The industry’s common responses — reverse-engineering competitor GLMs from quote scrapes, buying Consumer Intelligence rate indices before you qualify for access, relying on the capacity provider’s aggregate statistics — all have the same flaw: they tell you what the market charges, not what the risk costs. Those two things are not the same, particularly in a market where PCW rank dynamics mean carriers are pricing to acquisition volume rather than pure expected cost.

There is a principled four-stage architecture that takes an MGA from day zero to a mature claims-experience-driven pricing model. Each stage has a specific library or method, a clear trigger for moving to the next stage, and an explicit answer to the FCA question: “show us your documented risk basis.”

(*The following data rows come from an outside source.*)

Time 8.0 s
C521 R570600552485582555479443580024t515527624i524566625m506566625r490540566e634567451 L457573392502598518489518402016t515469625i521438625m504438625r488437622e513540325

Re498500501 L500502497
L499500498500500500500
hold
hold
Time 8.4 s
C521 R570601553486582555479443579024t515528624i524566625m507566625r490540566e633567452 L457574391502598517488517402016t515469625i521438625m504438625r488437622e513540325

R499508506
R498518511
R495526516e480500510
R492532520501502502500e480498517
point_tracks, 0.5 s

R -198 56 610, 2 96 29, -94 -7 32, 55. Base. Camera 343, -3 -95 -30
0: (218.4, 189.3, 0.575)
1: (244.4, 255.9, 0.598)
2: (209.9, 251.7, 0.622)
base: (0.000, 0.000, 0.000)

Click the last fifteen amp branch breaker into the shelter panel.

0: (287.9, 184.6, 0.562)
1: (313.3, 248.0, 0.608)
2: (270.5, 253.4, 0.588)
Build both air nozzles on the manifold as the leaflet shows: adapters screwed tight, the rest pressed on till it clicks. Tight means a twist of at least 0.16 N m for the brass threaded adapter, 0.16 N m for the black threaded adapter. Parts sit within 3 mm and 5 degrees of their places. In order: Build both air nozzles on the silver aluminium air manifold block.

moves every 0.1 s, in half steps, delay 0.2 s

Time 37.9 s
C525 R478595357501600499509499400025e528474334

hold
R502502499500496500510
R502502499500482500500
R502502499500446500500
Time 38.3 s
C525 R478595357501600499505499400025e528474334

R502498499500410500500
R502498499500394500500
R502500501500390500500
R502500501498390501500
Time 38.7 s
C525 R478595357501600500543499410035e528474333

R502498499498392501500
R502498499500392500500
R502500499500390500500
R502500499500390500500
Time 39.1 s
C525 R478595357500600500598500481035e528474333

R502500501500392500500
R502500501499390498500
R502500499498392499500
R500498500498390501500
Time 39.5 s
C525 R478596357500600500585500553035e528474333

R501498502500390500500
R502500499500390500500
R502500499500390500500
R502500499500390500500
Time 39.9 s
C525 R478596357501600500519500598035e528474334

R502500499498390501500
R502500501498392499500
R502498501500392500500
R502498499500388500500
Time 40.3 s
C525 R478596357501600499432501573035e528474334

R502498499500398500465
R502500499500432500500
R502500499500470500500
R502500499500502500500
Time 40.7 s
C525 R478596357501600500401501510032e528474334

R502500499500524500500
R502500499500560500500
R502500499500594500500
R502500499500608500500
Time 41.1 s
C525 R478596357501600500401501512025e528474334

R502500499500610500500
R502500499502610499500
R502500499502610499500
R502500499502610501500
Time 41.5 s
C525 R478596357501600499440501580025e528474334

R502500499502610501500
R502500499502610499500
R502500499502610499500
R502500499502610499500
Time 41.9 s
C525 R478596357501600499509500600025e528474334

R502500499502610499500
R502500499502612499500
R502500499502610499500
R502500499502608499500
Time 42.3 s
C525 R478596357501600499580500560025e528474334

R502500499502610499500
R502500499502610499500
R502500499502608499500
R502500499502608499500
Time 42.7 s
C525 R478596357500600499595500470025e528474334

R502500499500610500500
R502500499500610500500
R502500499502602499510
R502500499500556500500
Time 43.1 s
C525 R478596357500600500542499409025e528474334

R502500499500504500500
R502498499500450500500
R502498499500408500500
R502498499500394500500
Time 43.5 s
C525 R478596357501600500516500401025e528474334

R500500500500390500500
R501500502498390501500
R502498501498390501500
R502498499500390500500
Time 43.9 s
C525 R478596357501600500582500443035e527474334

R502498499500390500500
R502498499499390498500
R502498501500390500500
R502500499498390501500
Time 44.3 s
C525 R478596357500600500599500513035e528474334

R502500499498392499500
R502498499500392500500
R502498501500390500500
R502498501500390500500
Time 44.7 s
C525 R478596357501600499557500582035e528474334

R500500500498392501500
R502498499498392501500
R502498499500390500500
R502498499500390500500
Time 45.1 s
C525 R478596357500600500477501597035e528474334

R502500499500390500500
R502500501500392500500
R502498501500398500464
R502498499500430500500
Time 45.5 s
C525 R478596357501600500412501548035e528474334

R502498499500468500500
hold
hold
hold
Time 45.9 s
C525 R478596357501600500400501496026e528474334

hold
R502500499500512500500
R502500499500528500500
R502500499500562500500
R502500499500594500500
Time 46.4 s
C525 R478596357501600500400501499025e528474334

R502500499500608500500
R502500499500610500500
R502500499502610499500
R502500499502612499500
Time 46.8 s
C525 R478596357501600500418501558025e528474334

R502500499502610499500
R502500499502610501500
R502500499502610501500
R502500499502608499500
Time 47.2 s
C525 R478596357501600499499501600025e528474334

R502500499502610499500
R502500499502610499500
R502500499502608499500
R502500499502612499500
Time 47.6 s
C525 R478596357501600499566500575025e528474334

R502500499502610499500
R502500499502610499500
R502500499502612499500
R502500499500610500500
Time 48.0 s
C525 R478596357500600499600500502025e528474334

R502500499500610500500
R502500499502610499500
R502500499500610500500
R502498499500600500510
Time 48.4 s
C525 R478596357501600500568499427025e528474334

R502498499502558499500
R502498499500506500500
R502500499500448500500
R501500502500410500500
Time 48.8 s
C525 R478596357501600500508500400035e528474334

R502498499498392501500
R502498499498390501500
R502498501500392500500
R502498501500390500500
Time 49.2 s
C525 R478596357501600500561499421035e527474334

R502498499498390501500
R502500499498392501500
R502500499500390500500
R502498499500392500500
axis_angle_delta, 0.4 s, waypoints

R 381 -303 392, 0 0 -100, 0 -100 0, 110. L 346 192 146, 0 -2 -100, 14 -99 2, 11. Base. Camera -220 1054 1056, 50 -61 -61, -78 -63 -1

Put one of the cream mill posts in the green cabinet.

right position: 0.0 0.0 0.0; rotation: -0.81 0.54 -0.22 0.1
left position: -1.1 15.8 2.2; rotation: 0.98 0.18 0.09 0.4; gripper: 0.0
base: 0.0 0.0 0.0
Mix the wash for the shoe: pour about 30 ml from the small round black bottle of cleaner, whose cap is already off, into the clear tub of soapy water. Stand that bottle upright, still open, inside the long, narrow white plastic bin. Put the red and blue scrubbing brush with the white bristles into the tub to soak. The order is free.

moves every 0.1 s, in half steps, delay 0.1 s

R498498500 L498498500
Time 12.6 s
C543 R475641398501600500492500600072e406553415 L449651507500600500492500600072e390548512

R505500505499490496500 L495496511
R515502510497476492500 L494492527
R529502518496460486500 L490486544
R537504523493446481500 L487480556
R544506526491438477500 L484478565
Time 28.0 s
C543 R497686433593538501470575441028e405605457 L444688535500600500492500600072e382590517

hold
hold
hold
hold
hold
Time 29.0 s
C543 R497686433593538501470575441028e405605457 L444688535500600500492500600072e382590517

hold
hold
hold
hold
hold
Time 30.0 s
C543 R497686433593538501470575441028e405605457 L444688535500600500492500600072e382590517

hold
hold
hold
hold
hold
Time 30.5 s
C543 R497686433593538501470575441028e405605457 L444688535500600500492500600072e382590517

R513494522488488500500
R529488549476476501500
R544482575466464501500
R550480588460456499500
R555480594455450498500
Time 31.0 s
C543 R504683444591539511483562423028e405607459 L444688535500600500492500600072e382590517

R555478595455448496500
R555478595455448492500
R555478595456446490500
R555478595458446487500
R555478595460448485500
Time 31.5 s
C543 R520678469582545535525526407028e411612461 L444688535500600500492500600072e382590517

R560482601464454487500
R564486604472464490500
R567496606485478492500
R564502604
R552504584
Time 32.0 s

Stage 1: Market ABC (Day zero to launch)

The Goffard, Piette, and Peters method (ASTIN Bulletin 2025, arXiv:2502.04082) is designed exactly for this moment. It takes competitor commercial premiums as input and produces a posterior distribution over claim frequency λ and log-mean severity μ as output. No internal claims data required at any stage.

The mechanism is Approximate Bayesian Computation with a Sequential Monte Carlo sampler and an isotonic regression link. You sample candidate (λ, μ) pairs, simulate what the expected claims cost would be under those parameters, apply PAVA isotonic regression to map simulated costs to commercial premiums, and compare the result against observed market quotes. The loop runs for up to nine generations, tightening a tolerance threshold each time. The posterior you end up with is a distribution over which (λ, μ) values are consistent with the market quotes you collected.

Our earlier post on the Python implementation has the full code — around 200 lines covering the forward model, PAVA link, loss ratio penalty, and ABC-SMC loop. We will not repeat it here.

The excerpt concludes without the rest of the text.